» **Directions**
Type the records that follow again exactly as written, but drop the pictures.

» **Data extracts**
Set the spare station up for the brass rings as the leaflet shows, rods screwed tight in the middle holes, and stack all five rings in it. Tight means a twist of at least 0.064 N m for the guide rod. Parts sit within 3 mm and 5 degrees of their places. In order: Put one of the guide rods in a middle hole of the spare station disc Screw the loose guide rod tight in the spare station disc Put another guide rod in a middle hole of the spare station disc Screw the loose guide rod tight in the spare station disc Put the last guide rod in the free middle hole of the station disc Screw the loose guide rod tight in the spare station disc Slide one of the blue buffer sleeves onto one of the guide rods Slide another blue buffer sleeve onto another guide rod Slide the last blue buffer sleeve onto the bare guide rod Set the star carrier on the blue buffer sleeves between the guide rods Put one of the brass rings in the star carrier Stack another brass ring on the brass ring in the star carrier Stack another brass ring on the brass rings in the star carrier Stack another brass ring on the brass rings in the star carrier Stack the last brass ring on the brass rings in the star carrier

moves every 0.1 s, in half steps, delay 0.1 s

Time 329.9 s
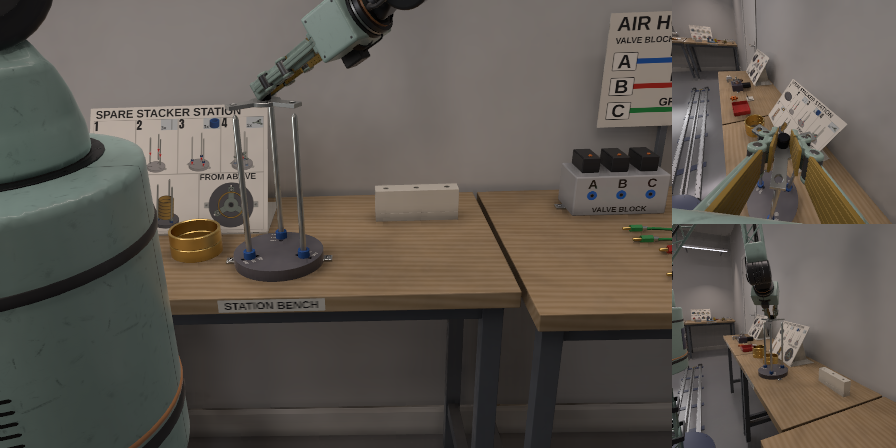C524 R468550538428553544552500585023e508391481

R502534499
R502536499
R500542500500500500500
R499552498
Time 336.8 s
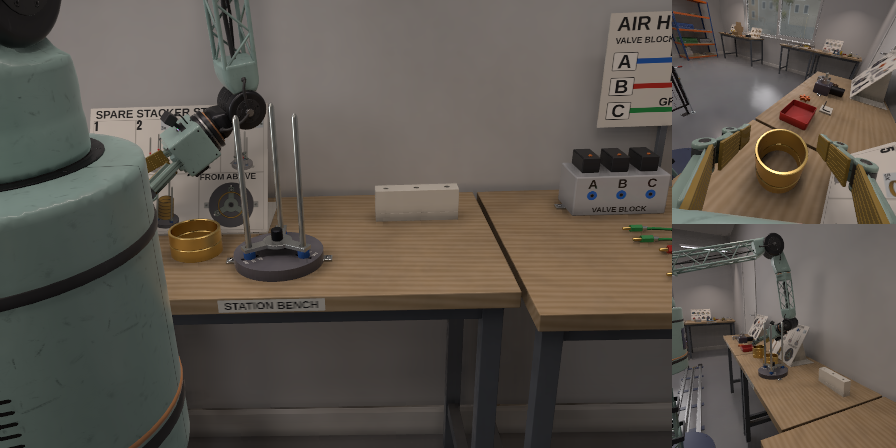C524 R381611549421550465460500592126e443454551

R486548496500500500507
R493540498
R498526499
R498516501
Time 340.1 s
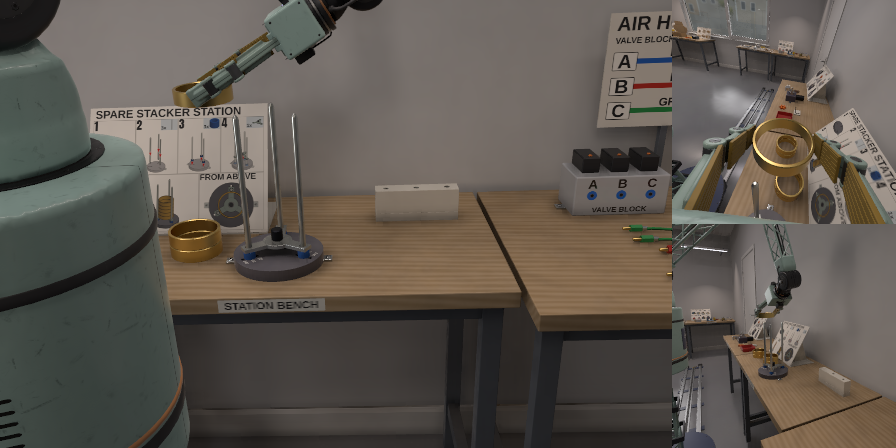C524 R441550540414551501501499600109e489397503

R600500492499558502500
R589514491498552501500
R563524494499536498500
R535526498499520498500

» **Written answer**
Set the spare station up for the brass rings as the leaflet shows, rods screwed tight in the middle holes, and stack all five rings in it. Tight means a twist of at least 0.064 N m for the guide rod. Parts sit within 3 mm and 5 degrees of their places. In order: Put one of the guide rods in a middle hole of the spare station disc Screw the loose guide rod tight in the spare station disc Put another guide rod in a middle hole of the spare station disc Screw the loose guide rod tight in the spare station disc Put the last guide rod in the free middle hole of the station disc Screw the loose guide rod tight in the spare station disc Slide one of the blue buffer sleeves onto one of the guide rods Slide another blue buffer sleeve onto another guide rod Slide the last blue buffer sleeve onto the bare guide rod Set the star carrier on the blue buffer sleeves between the guide rods Put one of the brass rings in the star carrier Stack another brass ring on the brass ring in the star carrier Stack another brass ring on the brass rings in the star carrier Stack another brass ring on the brass rings in the star carrier Stack the last brass ring on the brass rings in the star carrier

moves every 0.1 s, in half steps, delay 0.1 s

Time 329.9 s
C524 R468550538428553544552500585023e508391481

R502534499
R502536499
R500542500500500500500
R499552498
Time 336.8 s
C524 R381611549421550465460500592126e443454551

R486548496500500500507
R493540498
R498526499
R498516501
Time 340.1 s
C524 R441550540414551501501499600109e489397503

R600500492499558502500
R589514491498552501500
R563524494499536498500
R535526498499520498500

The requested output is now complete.